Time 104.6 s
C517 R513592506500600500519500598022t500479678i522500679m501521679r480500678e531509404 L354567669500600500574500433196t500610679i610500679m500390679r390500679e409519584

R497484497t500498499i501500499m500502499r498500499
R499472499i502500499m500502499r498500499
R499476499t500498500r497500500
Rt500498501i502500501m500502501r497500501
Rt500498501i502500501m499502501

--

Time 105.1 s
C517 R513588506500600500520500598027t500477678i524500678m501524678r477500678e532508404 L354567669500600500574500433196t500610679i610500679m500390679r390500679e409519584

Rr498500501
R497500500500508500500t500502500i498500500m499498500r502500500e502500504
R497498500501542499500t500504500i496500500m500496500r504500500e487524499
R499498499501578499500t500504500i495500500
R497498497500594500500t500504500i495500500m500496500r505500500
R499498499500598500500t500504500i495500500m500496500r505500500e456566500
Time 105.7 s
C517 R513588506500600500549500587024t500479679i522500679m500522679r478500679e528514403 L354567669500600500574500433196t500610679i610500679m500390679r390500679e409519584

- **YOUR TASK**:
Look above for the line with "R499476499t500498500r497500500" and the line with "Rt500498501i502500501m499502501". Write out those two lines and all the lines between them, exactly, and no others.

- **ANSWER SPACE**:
R499476499t500498500r497500500
Rt500498501i502500501m500502501r497500501
Rt500498501i502500501m499502501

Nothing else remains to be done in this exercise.